Re: [PATCH RFC] fstests: btrfs: add a tests case to make sure btrfs can handle certain interleaved free space correctly

[Date Prev] [Date Next] [Thread Prev] [Thread Next] [Date Index] [Thread Index]



On Tue, Jul 19, 2022 at 01:16:54PM +0800, Qu Wenruo wrote:
> 
> 
> On 2022/7/19 01:59, Zorro Lang wrote:
> > On Mon, Jul 18, 2022 at 02:18:23PM +0800, Qu Wenruo wrote:
> > > This is a future-proof test mostly for future zoned raid-stripe-tree
> > > (RST) and P/Q COW based RAID56 implementation.
> > > 
> > > Unlike regular devices, zoned device can not do overwrite without
> > > resetting (reclaim) a whole zone.
> > > 
> > > And for the RST and P/Q COW based RAID56, the idea is to CoW the parity
> > > stripe to other location.
> > > 
> > > But all above behaviors introduce some limitation, if we fill the fs,
> > > then free half of the space interleaved.
> > > 
> > > - For basic zoned btrfs (aka SINGLE profile for now)
> > >    Normally this means we have no free space at all.
> > > 
> > >    Thankfully zoned btrfs has GC and reserved zones to reclaim those
> > >    half filled zones.
> > >    In theory we should be able to do new writes.
> > > 
> > > - For future RST with P/Q CoW for RAID56, on non-zoned device.
> > >    This is more complex, in this case, we should have the following
> > >    full stripe layout for every full stripe:
> > >            0                           64K
> > >    Disk A  |XXXXXXXXXXXXXXXXXXXXXXXXXXX| (Data 1)
> > >    Disk B  |                           | (Data 2)
> > >    Disk C  |XXXXXXXXXXXXXXXXXXXXXXXXXXX| (P stripe)
> > > 
> > >    Although in theory we can write into Disk B, but we have to find
> > >    a free space for the new Parity.
> > > 
> > >    But all other full stripe are like this, which means we're deadlocking
> > >    to find a pure free space without sub-stripe writing.
> > > 
> > >    This means, even for non-zoned btrfs, we still need GC and reserved
> > >    space to handle P/Q CoW properly.
> > > 
> > > Another thing specific to this test case is, to reduce the runtime, I
> > > use 256M as the mkfs size for each device.
> > > (A full run with KASAN enabled kernel already takes over 700 seconds)
> > > 
> > > So far this can only works for non-zoned disks, as 256M is too small for
> > > zoned devices to have enough zones.
> > > 
> > > Thus need extra advice from zoned device guys.
> > > 
> > > Cc: Johannes Thumshirn <Johannes.Thumshirn@xxxxxxx>
> > > Signed-off-by: Qu Wenruo <wqu@xxxxxxxx>
> > > ---
> > 
> > I think this patch need more review from btrfs list.

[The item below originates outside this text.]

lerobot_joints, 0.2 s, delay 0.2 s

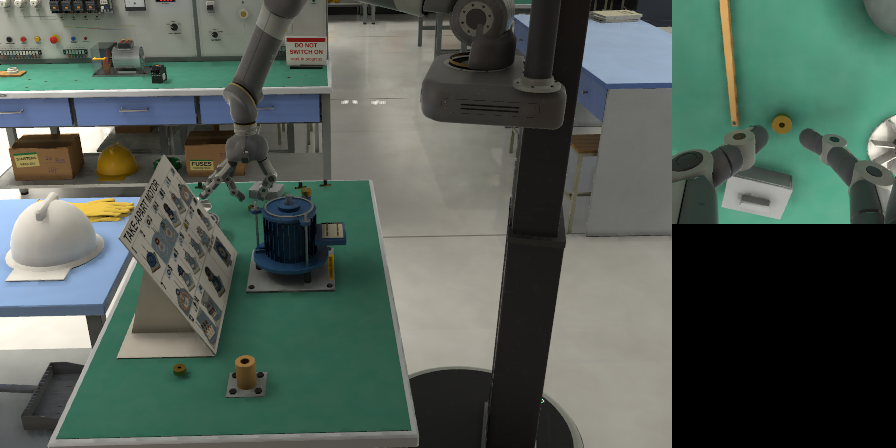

I just review this patch
> > from fstests side as below ...
> > 
> > >   tests/btrfs/261     | 129 ++++++++++++++++++++++++++++++++++++++++++++
> > >   tests/btrfs/261.out |   2 +
> > >   2 files changed, 131 insertions(+)
> > >   create mode 100755 tests/btrfs/261
> > >   create mode 100644 tests/btrfs/261.out
> > > 
> > > diff --git a/tests/btrfs/261 b/tests/btrfs/261
> > > new file mode 100755
> > > index 00000000..01da4759
> > > --- /dev/null
> > > +++ b/tests/btrfs/261
> > > @@ -0,0 +1,129 @@
> > > +#! /bin/bash
> > > +# SPDX-License-Identifier: GPL-2.0
> > > +# Copyright (C) 2022 SUSE Linux Products GmbH. All Rights Reserved.
> > > +#
> > > +# FS QA Test 261
> > > +#
> > > +# Make sure all supported profiles (including future zoned RAID56) have proper
> > > +# way to handle fs with interleaved filled space, and can still write data
> > > +# into the fs.
> > > +#
> > > +# This is mostly inspired by some discussion on P/Q COW for RAID56, even for
> > > +# regular devices, this can be problematic if we fill the fs then delete
> > > +# half of the extents interleavedly. Without proper GC and extra reserved
> > > +# space, such CoW P/Q way should run out of space (even one data stripe is
> > > +# free, there is no place to CoW its P/Q).
> > > +#
> > > +. ./common/preamble
> > > +_begin_fstest auto enospc raid
> > > +
> > > +# Override the default cleanup function.
> > > +# _cleanup()
> > > +# {
> > > +# 	cd /
> > > +# 	rm -r -f $tmp.*
> > > +# }
> > 
> > This _cleanup looks like nothing special, you can remove it, to use the default
> > one.
> 
> It's still commented out, just from the template.
> 
> Or you mean I should delete the unused cleanup function if we don't need?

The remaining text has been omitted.